Cannot start server: Unable to start local server.

User 327 | 5/28/2014, 4:01:21 PM

Hi, I got the following error when run Logistic Regression with Create on an Ubuntu 14.04 machine: ubuntu@ip-10-154-286-01:~$ python LogisticRegression.py [ERROR] Cannot start server: Unable to start local server. [INFO] GraphLab server shutdown Traceback (most recent call last): File "ppp2.py", line 3, in <module> data = SFrame('train.csv') File "/usr/local/lib/python2.7/dist-packages/graphlab/datastructures/sframe.py", line 211, in init self.proxy = UnitySFrameProxy(glconnect.getclient()) File "/usr/local/lib/python2.7/dist-packages/graphlab/connect/main.py", line 203, in getclient assert isconnected(), "Cannot connect to GraphLab Server" AssertionError: Cannot connect to GraphLab Server

Any hint what's the problem? Thanks! Best, Suijian

Comments

User 14 | 5/28/2014, 5:00:13 PM

Hi Suijian,

Can you send us your platform details? Is it a 32-bit or 64-bit machine, and how many cores does it have?

Thanks


User 327 | 5/28/2014, 7:16:59 PM

Hi, It's 64-bit machine with 1 core. Thanks.

-Suijian


User 14 | 5/28/2014, 9:25:03 PM

GraphLab Create v0.2 requires at least 2 cores. However, the problem is solved in v0.3 which will be out soon. Stay in touch!


User 327 | 5/28/2014, 9:56:31 PM

ok. I see. Thanks!


User 14 | 5/29/2014, 12:09:35 AM

Hi Suijian,

We just released 0.3 this afternoon. Give it a try and let us know how it goes.

Best, -jay


User 327 | 5/29/2014, 3:24:32 PM

Hi, Jay, I installed this 0.3 version and it works, localserver could be started now. However when I tried to run the example of Logistic Regression as in http://graphlab.com/products/create/docs/graphlab.toolkits.regression.html:

from graphlab import logisticregression, SFrame data = SFrame('train-admissions-data.csv') m = logisticregression.create(data, response='admission', predictors=['GPA', 'SAT-score', 'essay-score']) testdata = SFrame('test-admissions-data.csv') predictions = m.predict(testdata) print predictions:

it failed as: TypeError: create() got an unexpected keyword argument 'response'

Not sure what's the problem.

Best, -Suijian


User 14 | 5/29/2014, 3:44:02 PM

There is a known issue that creating SFrame from csv has trouble with 1 core. We have a fix in a newer version which I can send you individually. Sorry about the inconvenience.
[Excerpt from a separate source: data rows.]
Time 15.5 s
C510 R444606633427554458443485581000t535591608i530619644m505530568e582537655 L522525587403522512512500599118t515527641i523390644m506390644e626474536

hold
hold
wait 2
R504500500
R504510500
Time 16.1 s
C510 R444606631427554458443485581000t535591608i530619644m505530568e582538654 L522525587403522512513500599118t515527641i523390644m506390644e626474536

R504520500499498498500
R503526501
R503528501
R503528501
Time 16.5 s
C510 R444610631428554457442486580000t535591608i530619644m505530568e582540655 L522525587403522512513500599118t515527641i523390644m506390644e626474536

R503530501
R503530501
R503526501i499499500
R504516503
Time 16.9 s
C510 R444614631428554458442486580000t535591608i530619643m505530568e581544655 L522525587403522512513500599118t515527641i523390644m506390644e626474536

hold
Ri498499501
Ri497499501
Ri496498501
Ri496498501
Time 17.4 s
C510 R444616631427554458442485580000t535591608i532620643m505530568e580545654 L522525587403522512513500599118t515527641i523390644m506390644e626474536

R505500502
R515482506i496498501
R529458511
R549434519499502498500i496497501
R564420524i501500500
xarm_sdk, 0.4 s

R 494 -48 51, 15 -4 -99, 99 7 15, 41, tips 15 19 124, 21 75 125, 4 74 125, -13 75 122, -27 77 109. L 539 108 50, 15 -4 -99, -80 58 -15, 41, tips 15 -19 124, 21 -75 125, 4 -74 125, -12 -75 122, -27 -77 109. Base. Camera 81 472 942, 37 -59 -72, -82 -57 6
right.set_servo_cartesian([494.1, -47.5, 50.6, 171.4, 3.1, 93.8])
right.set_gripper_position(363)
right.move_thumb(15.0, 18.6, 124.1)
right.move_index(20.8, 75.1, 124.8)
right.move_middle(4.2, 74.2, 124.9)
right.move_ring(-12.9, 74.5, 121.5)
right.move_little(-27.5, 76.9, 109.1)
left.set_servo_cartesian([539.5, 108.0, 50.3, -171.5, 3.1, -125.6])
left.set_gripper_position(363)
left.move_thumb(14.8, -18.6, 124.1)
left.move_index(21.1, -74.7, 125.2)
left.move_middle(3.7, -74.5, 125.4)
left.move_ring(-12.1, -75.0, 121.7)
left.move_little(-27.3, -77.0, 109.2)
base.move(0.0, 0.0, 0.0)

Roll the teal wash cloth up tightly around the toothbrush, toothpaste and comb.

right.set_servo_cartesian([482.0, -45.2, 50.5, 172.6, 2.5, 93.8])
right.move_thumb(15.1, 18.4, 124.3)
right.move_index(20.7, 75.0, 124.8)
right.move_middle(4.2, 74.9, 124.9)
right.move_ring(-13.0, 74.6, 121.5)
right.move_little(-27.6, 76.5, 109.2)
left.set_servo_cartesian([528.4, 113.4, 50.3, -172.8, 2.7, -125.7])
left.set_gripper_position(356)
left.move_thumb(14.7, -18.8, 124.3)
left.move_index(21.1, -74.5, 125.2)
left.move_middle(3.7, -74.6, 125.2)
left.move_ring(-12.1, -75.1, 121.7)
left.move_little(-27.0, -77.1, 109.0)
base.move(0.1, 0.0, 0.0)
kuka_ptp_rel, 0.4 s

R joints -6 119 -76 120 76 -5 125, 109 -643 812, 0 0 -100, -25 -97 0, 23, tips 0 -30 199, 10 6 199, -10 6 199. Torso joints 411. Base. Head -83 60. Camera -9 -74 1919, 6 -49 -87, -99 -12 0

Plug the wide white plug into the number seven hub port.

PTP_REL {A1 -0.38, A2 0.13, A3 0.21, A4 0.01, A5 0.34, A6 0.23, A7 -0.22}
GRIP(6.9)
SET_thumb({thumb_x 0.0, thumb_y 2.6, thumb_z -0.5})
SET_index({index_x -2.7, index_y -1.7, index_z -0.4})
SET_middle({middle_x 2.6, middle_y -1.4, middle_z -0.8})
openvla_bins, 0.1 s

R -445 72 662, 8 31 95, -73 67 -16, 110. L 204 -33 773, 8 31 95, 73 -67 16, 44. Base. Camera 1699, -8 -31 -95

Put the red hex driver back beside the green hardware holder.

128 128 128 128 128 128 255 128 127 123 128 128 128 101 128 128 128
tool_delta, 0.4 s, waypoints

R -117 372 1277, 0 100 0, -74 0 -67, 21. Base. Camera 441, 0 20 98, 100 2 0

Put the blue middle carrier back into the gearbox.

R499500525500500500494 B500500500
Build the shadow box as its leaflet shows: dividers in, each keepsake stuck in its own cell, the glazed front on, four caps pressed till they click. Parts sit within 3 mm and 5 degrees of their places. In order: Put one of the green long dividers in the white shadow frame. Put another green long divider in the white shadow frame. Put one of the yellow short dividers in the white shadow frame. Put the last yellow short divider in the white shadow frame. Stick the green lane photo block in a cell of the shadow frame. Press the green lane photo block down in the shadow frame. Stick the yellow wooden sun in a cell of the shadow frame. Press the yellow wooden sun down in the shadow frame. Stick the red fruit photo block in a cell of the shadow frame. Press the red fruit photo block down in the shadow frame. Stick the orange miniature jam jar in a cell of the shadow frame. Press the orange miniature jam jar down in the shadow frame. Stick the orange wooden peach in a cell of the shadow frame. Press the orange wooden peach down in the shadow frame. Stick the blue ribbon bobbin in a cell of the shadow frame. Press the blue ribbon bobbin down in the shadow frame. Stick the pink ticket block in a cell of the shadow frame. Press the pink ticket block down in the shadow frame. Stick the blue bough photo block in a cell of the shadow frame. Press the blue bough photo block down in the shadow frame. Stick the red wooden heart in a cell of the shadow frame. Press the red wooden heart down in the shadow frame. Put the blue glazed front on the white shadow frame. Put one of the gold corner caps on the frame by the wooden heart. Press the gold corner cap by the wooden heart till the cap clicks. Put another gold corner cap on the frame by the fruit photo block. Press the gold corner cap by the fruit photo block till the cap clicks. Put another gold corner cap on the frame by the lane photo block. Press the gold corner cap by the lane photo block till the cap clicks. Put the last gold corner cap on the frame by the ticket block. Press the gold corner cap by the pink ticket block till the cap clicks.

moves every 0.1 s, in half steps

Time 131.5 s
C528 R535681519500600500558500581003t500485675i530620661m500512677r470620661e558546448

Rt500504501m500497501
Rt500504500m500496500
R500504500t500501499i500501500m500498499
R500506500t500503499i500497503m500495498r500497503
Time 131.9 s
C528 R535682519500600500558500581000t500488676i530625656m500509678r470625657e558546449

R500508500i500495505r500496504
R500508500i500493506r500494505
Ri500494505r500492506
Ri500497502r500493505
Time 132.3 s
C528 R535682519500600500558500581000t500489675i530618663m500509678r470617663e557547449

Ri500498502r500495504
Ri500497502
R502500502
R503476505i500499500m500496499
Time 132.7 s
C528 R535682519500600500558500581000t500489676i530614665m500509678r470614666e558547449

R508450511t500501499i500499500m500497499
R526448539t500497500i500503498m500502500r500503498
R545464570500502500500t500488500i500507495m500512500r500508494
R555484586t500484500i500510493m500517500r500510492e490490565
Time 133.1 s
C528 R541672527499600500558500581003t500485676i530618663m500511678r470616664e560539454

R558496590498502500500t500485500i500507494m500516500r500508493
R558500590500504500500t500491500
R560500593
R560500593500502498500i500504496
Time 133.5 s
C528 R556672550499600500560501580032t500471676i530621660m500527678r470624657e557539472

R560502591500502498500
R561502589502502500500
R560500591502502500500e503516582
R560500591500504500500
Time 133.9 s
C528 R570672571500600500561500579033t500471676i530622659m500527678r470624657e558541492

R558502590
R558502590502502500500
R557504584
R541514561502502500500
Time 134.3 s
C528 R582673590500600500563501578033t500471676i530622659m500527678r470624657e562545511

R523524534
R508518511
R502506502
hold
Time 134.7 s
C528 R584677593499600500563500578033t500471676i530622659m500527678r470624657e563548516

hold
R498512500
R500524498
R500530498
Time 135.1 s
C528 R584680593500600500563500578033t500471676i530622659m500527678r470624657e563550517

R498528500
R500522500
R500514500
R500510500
User 327 | 5/29/2014, 3:51:04 PM

Thanks Jay! By the way, what's exactly is format of the input dataset? I think it should looks like the following: $cat input.csv "Target","Feature1","Feature2",...,"FeatureN" 1, 0.2, 0.5,...,1.2 0, 0.3, 0.8,..., 0.9 ......

Best -Suijian


User 14 | 5/29/2014, 6:44:45 PM

Yes, the default input format is a standard csv file.


User 14 | 5/29/2014, 6:59:12 PM

Hi Suijian,

I've attached GraphLab-Create 0.3.01 with the bug fix. To install it, you can do "pip install YOURDOWNLOADFOLDER/Graphlab-Create-0.3.01.tar.gz". If you installed the previous GraphLab-Create in a virtualenv, make sure you install this one in the same environment.

Also here is a csv format dataset that you can download to try out the logistic regression. http://archive.ics.uci.edu/ml/machine-learning-databases/wine/wine.data

However, the csv file does not have header, so to do it you will need to tweak the code as follows: data = SFrame.readcsv('wine.data', header=False, columntypehints=float) m = logisticregression.create(data, target='X1', features=['X2', 'X3', 'X4'])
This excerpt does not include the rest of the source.